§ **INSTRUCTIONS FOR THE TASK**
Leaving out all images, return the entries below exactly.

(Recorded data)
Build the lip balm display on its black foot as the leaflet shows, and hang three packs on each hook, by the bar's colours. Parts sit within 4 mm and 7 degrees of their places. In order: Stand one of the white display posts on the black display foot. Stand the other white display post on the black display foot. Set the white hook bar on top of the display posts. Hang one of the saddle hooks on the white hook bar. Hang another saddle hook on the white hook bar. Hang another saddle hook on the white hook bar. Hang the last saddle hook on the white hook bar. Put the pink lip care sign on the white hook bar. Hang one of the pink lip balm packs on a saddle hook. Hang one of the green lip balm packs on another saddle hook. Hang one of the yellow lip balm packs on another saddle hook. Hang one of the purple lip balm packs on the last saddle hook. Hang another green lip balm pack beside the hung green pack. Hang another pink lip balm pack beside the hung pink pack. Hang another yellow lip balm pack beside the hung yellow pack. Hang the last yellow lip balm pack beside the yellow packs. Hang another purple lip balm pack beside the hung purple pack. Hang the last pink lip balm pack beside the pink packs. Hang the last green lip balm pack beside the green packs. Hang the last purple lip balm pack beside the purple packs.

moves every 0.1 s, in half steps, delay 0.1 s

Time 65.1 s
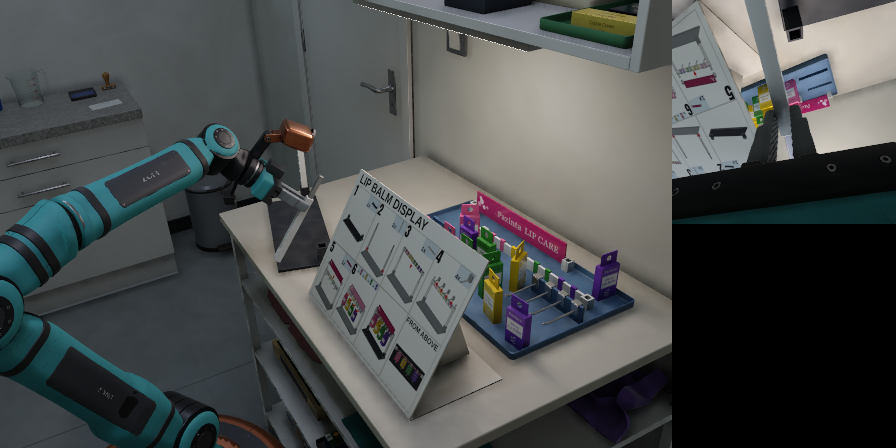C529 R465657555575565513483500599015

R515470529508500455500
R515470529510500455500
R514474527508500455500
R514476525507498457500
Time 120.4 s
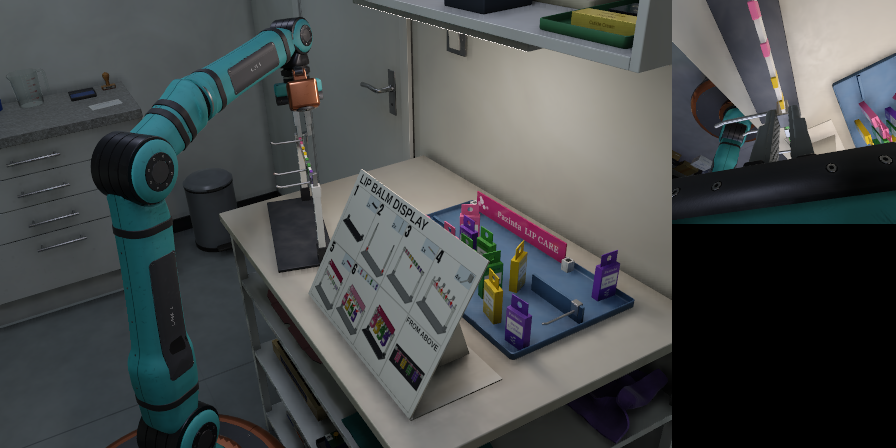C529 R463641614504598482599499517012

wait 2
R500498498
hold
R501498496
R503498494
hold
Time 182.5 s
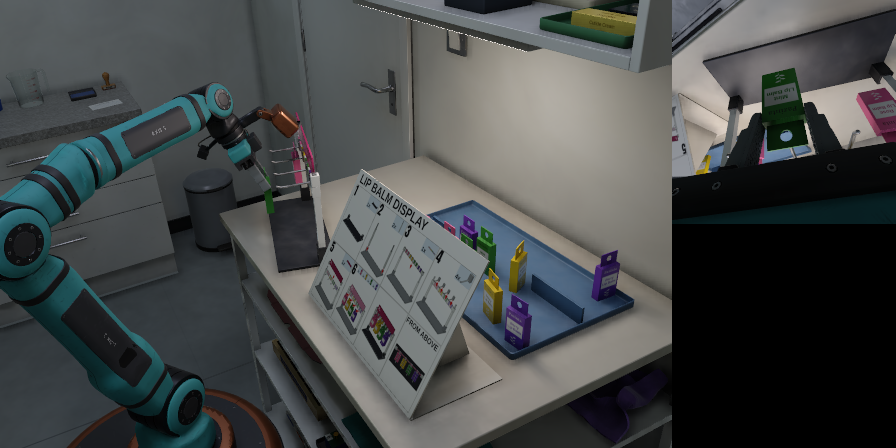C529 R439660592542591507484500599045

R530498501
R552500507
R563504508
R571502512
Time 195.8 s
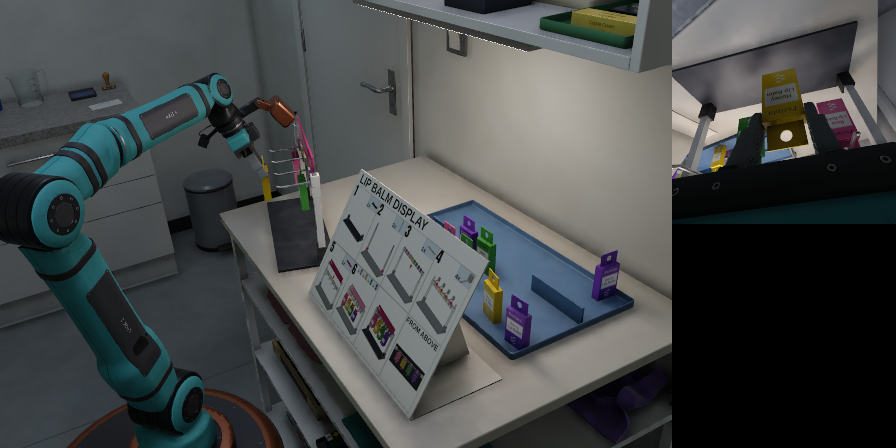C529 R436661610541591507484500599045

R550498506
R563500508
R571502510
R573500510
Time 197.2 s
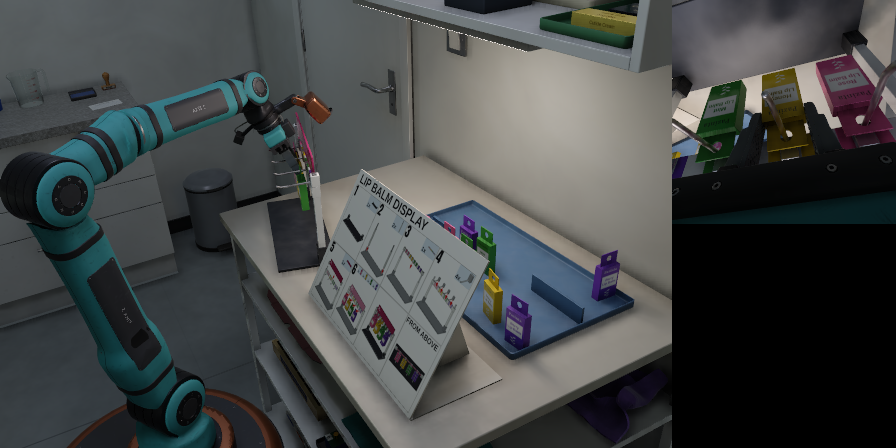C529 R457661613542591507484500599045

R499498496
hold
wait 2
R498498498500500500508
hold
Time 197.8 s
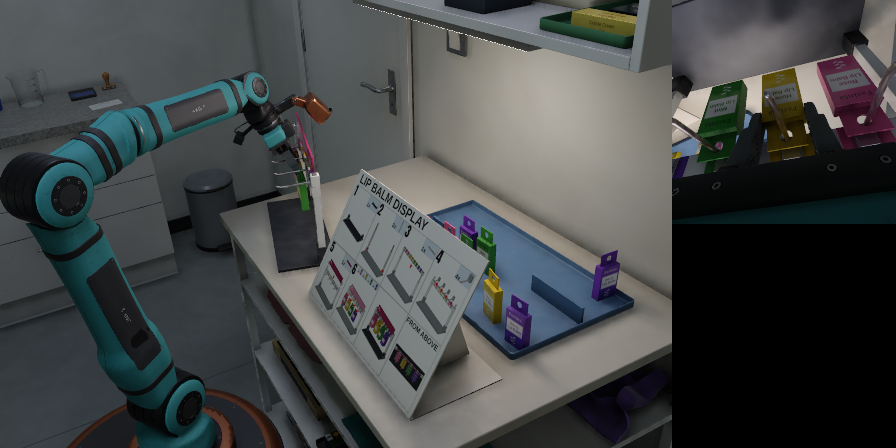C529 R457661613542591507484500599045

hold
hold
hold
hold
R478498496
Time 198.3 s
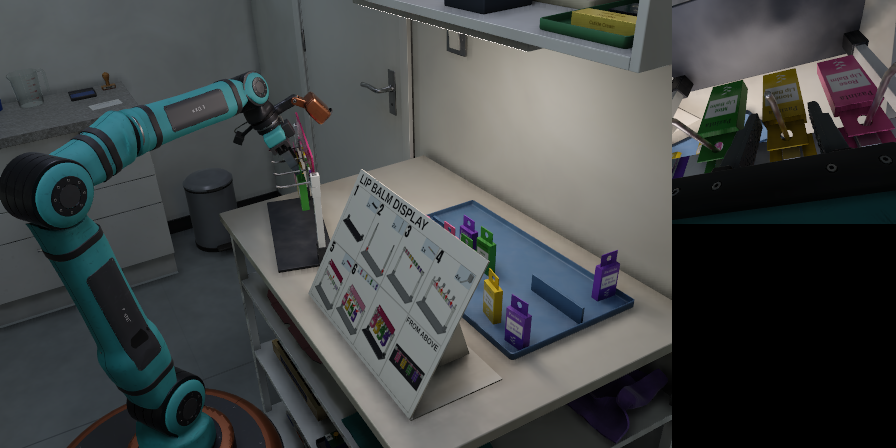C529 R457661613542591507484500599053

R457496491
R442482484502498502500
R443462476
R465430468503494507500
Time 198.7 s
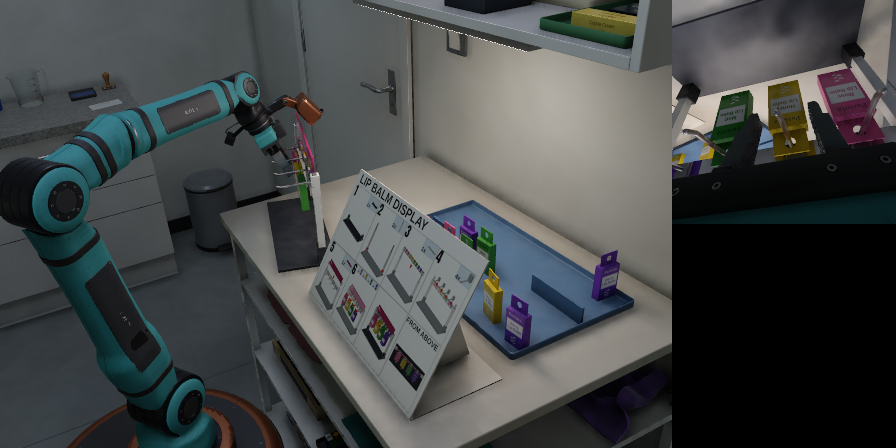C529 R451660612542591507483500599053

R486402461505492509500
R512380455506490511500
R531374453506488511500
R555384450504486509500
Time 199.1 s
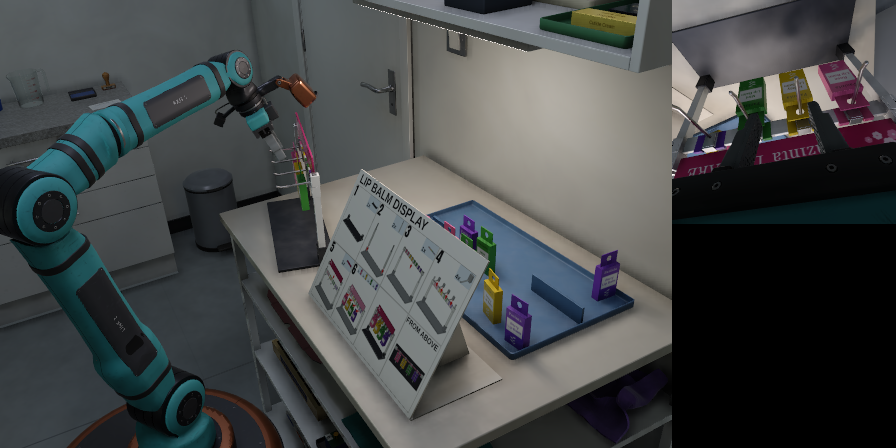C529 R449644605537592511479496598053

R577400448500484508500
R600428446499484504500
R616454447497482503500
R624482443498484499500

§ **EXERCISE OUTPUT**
Build the lip balm display on its black foot as the leaflet shows, and hang three packs on each hook, by the bar's colours. Parts sit within 4 mm and 7 degrees of their places. In order: Stand one of the white display posts on the black display foot. Stand the other white display post on the black display foot. Set the white hook bar on top of the display posts. Hang one of the saddle hooks on the white hook bar. Hang another saddle hook on the white hook bar. Hang another saddle hook on the white hook bar. Hang the last saddle hook on the white hook bar. Put the pink lip care sign on the white hook bar. Hang one of the pink lip balm packs on a saddle hook. Hang one of the green lip balm packs on another saddle hook. Hang one of the yellow lip balm packs on another saddle hook. Hang one of the purple lip balm packs on the last saddle hook. Hang another green lip balm pack beside the hung green pack. Hang another pink lip balm pack beside the hung pink pack. Hang another yellow lip balm pack beside the hung yellow pack. Hang the last yellow lip balm pack beside the yellow packs. Hang another purple lip balm pack beside the hung purple pack. Hang the last pink lip balm pack beside the pink packs. Hang the last green lip balm pack beside the green packs. Hang the last purple lip balm pack beside the purple packs.

moves every 0.1 s, in half steps, delay 0.1 s

Time 65.1 s
C529 R465657555575565513483500599015

R515470529508500455500
R515470529510500455500
R514474527508500455500
R514476525507498457500
Time 120.4 s
C529 R463641614504598482599499517012

wait 2
R500498498
hold
R501498496
R503498494
hold
Time 182.5 s
C529 R439660592542591507484500599045

R530498501
R552500507
R563504508
R571502512
Time 195.8 s
C529 R436661610541591507484500599045

R550498506
R563500508
R571502510
R573500510
Time 197.2 s
C529 R457661613542591507484500599045

R499498496
hold
wait 2
R498498498500500500508
hold
Time 197.8 s
C529 R457661613542591507484500599045

hold
hold
hold
hold
R478498496
Time 198.3 s
C529 R457661613542591507484500599053

R457496491
R442482484502498502500
R443462476
R465430468503494507500
Time 198.7 s
C529 R451660612542591507483500599053

R486402461505492509500
R512380455506490511500
R531374453506488511500
R555384450504486509500
Time 199.1 s
C529 R449644605537592511479496598053

R577400448500484508500
R600428446499484504500
R616454447497482503500
R624482443498484499500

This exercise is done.